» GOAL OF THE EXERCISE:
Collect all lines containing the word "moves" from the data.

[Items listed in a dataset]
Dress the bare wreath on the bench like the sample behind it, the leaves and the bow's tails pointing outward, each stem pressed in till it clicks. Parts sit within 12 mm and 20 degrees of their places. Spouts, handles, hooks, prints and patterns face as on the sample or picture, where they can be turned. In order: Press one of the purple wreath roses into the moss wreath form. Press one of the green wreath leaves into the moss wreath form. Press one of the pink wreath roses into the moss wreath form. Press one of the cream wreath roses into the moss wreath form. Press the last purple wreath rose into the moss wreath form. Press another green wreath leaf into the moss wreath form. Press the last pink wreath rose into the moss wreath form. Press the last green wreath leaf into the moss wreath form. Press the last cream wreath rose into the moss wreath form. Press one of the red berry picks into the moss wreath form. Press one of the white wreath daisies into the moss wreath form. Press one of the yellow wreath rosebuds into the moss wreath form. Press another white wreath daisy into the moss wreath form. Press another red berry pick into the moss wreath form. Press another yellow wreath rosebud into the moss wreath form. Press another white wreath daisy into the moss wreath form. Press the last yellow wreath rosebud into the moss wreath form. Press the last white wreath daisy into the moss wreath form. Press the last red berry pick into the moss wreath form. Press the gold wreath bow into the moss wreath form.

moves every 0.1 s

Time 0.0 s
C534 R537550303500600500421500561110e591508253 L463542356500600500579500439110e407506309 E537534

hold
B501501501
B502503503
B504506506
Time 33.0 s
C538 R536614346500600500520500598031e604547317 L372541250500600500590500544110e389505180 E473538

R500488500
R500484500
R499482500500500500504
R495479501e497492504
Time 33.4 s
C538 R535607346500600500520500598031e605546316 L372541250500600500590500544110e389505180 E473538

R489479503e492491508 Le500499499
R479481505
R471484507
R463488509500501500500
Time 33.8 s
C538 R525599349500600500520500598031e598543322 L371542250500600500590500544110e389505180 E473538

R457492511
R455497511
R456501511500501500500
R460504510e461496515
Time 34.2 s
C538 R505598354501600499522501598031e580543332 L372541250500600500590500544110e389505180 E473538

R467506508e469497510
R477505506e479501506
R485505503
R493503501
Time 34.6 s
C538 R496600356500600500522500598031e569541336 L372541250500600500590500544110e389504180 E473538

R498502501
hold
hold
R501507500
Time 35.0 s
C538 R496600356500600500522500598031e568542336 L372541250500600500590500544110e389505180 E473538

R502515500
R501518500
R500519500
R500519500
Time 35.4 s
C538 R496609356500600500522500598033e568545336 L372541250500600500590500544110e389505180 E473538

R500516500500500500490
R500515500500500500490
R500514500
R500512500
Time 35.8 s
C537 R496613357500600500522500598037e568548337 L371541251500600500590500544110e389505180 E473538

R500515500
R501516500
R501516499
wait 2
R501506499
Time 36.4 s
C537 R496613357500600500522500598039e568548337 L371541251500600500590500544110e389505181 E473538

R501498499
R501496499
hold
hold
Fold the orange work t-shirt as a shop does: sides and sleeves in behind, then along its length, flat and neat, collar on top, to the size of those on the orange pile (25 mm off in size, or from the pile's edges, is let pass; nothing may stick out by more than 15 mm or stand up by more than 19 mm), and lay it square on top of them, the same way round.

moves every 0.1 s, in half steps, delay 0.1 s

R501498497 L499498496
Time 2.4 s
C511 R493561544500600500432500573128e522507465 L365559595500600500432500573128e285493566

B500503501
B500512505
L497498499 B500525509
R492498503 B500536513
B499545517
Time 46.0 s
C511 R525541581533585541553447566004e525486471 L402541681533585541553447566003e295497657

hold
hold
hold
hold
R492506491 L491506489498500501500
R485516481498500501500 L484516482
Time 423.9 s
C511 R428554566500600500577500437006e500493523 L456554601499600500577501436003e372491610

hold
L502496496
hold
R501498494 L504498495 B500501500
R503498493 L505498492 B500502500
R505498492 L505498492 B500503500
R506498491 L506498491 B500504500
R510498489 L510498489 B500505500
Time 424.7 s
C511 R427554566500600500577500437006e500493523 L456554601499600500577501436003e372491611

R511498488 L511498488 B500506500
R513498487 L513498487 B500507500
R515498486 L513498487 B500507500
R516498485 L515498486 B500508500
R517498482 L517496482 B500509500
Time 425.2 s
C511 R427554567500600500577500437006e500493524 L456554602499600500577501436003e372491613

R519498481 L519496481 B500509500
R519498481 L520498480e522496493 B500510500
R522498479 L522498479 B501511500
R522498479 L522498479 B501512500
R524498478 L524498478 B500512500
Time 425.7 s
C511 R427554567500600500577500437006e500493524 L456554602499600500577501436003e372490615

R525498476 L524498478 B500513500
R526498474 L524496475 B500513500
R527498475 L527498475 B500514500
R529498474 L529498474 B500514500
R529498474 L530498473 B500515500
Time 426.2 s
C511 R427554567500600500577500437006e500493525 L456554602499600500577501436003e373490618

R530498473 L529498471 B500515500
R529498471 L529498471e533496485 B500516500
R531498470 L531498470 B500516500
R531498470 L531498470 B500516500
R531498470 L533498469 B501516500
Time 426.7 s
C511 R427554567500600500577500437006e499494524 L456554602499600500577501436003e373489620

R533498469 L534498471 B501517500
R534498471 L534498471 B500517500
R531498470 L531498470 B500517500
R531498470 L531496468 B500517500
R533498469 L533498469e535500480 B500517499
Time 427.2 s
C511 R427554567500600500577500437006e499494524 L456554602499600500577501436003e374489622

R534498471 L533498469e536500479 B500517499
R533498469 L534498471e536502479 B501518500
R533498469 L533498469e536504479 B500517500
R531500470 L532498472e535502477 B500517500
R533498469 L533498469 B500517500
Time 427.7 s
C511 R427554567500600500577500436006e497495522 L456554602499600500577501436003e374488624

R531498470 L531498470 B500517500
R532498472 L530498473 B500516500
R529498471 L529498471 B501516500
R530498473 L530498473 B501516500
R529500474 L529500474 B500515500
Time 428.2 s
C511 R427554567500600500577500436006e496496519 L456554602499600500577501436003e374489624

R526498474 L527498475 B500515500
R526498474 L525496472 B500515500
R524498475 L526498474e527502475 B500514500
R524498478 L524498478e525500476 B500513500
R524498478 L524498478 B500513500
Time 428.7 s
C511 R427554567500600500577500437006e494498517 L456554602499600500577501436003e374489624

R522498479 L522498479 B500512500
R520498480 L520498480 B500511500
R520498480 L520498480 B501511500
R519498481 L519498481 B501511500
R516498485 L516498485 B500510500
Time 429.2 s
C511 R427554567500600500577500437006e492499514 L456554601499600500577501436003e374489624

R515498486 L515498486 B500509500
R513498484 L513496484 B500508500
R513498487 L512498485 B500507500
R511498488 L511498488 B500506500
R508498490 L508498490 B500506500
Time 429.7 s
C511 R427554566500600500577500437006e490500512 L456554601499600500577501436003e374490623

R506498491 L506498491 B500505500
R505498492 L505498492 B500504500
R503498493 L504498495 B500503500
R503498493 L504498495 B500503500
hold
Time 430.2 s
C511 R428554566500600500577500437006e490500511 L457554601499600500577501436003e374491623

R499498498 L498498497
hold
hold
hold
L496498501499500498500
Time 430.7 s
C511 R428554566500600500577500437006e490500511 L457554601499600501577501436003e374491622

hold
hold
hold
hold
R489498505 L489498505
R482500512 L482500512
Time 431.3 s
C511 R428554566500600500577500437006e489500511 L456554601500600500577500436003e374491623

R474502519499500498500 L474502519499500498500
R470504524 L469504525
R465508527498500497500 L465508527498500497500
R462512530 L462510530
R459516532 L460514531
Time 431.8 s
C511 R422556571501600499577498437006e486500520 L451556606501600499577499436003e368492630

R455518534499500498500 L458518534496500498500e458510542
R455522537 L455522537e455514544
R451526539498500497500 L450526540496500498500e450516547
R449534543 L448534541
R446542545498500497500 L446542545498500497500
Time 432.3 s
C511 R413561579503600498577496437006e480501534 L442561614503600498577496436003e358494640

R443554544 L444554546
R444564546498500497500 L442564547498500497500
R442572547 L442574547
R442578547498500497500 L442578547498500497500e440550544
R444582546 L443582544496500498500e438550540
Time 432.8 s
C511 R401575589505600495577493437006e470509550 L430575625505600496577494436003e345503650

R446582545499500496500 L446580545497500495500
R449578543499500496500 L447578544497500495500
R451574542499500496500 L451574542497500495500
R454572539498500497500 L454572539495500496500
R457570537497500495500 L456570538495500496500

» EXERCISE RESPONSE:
moves every 0.1 s
moves every 0.1 s, in half steps, delay 0.1 s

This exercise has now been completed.